Controller::run(reconcile, error_policy, ctx):

  • When the reconciler returns Err, error_policy is called
  • Schedules according to the Action returned by error_policy

Current Limitations

  • error_policy is a synchronous function. It cannot perform async operations (sending metrics, updating status, etc.)
  • There is no success reset callback. To implement per-key backoff, you need to wrap the reconciler (Per-key backoff pattern)

Client-Level Retries

kube-client does not have built-in retries for regular API calls. When create(), patch(), get(), etc. fail, they return the error as-is.

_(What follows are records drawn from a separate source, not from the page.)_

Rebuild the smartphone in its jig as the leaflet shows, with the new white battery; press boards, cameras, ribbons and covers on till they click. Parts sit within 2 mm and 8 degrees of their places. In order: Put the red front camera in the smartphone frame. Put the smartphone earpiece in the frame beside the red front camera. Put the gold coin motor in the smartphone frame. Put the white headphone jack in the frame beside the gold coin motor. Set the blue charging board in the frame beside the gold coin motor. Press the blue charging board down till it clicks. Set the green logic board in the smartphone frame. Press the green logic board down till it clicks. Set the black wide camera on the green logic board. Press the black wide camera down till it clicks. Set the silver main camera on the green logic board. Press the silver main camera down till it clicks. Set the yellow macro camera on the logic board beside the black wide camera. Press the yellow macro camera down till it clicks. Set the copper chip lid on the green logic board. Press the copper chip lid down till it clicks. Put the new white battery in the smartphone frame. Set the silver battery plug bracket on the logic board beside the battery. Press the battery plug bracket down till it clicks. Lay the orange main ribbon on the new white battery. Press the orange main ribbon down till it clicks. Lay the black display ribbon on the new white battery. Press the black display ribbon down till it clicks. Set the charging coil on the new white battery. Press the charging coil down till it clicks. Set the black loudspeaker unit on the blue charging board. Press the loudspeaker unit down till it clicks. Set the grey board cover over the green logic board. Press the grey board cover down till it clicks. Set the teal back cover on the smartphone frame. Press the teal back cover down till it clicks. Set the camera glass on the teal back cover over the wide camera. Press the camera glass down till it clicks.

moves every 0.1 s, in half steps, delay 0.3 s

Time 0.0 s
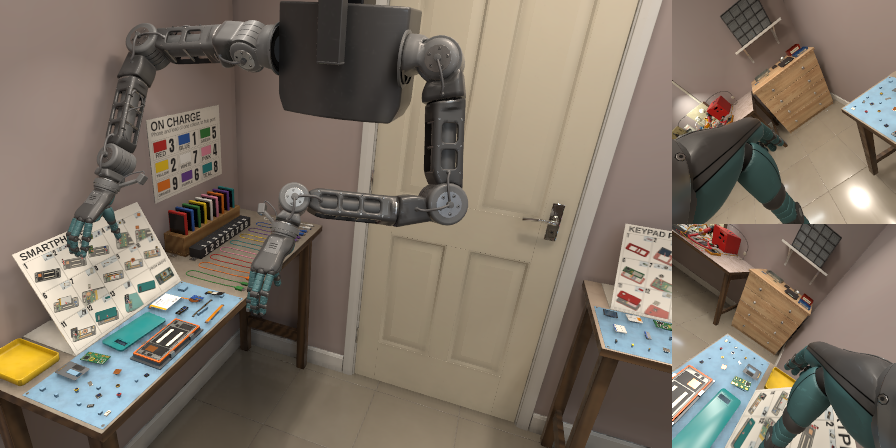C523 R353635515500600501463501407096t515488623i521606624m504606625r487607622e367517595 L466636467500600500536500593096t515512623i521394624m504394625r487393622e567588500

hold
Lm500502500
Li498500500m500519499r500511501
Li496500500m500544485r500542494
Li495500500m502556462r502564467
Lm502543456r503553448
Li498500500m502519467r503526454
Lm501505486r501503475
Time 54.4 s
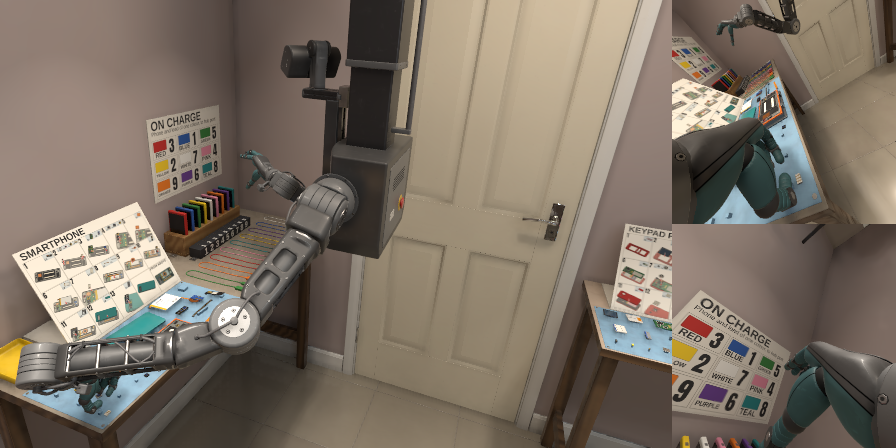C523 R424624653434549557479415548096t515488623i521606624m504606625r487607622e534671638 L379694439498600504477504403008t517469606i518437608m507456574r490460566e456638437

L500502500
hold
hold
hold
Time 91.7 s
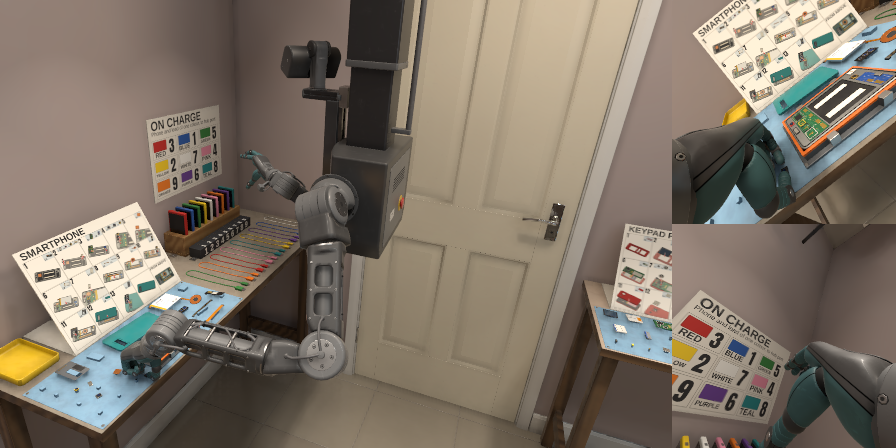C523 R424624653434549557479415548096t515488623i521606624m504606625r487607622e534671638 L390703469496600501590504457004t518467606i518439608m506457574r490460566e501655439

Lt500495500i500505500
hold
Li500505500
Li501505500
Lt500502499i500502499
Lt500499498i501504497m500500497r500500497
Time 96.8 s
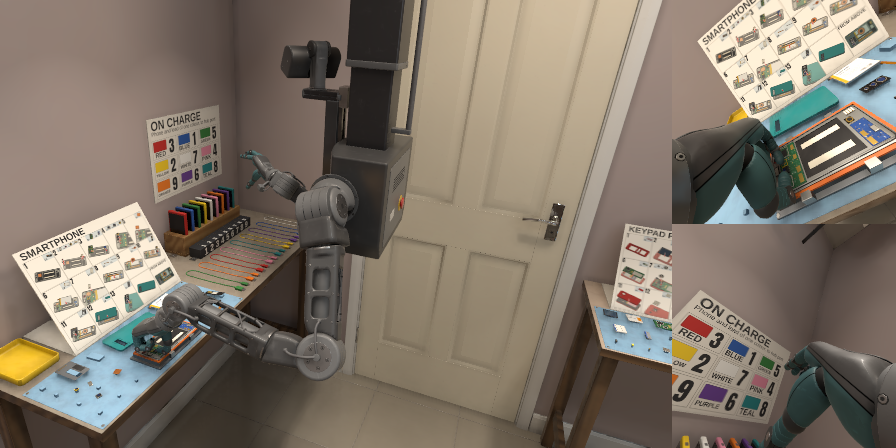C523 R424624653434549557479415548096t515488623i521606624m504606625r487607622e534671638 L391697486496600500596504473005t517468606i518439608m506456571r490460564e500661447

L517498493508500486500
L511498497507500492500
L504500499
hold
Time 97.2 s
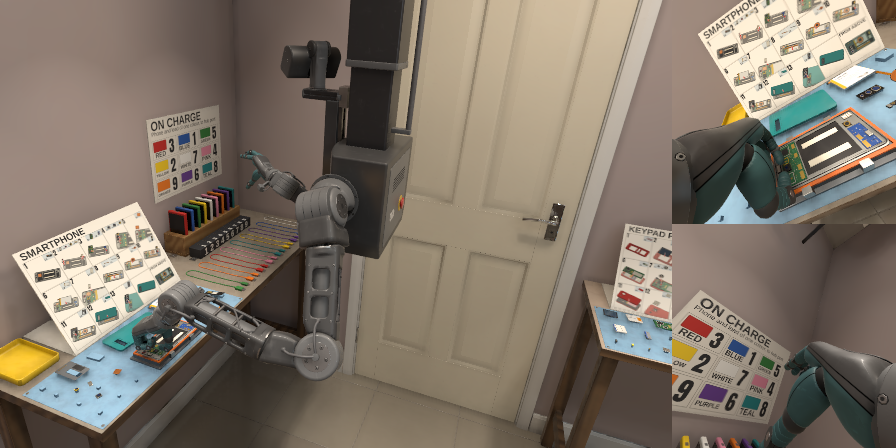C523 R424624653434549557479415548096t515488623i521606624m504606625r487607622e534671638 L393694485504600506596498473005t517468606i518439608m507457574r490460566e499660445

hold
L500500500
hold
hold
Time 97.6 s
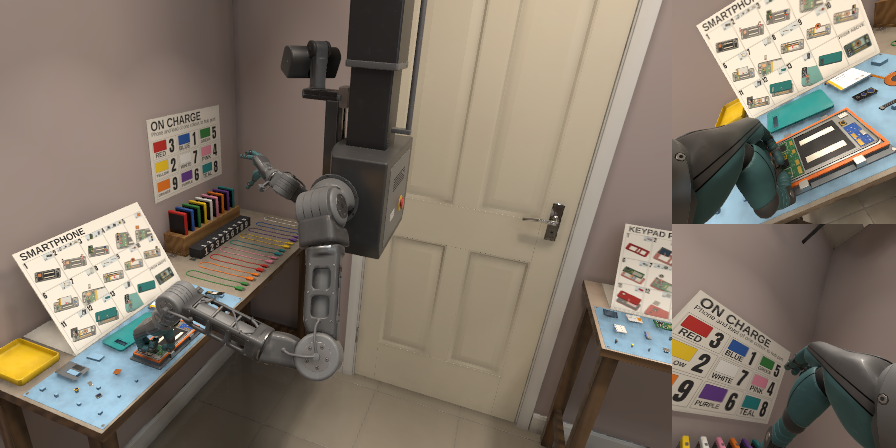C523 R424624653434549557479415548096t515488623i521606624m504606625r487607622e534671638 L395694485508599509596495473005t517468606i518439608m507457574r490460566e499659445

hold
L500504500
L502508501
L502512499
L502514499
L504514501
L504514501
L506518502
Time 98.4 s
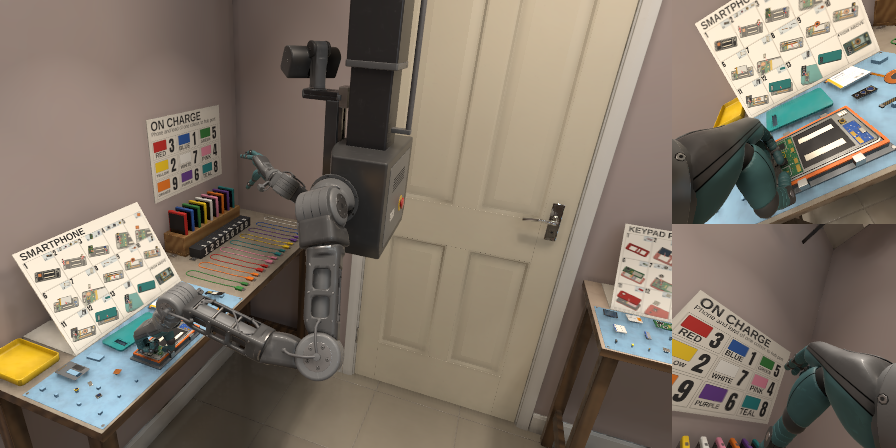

To implement retries yourself, use Tower's retry middleware:

use tower::retry::Policy;

struct RetryPolicy;

impl Policy<Request<Body>, Response<Body>, Error> for RetryPolicy {
// Only retry on 5xx, timeouts, and network errors
// Don't retry on 4xx (the request itself is wrong)
}

Retryability

ErrorRetryableReason
5xxYesTemporary server failure
TimeoutYesTemporary network issue
429 Too Many RequestsYesRate limit → wait and retry
Network errorYesTemporary connection failure
4xx (400, 403, 404, etc.)NoThe request is wrong
409 ConflictNoSSA conflict → fix the logic

Timeout Strategy

As covered in Client internals, the default read_timeout is set to 295 seconds for watches, which can cause regular API calls to block for up to 5 minutes.

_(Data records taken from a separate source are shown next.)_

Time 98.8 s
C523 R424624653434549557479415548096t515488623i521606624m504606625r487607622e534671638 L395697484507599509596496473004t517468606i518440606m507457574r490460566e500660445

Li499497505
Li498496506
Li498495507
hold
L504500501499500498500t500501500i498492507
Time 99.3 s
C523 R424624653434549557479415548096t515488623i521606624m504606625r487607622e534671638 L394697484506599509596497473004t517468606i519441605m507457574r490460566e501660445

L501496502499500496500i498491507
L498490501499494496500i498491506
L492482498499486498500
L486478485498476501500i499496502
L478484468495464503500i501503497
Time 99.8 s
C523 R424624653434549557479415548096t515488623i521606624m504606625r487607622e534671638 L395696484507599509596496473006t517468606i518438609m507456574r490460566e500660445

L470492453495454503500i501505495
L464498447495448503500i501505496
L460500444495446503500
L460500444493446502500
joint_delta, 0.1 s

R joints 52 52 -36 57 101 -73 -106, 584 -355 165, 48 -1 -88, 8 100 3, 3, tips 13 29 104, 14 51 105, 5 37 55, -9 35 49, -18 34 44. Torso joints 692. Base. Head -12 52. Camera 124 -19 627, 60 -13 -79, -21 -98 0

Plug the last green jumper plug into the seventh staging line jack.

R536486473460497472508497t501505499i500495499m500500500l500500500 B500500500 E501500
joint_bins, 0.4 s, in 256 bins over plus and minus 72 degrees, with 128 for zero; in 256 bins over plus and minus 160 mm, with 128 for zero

Mitigation 1: Separate Clients

// Client for watchers (default 295s)
let watcher_client = Client::try_default().await?;

// Client for API calls (short timeout)
let mut config = Config::infer().await?;
config.read_timeout = Some(Duration::from_secs(15));
let api_client = Client::try_from(config)?;

Mitigation 2: Wrap Individual Calls

let pod = tokio::time::timeout(
Duration::from_secs(10),
api.get("my-pod"),
).await??;

Mitigation 3: Not a Big Issue in Controllers

The watchers managed by the Controller need long timeouts. You only need to wrap the API calls inside the reconciler with a timeout.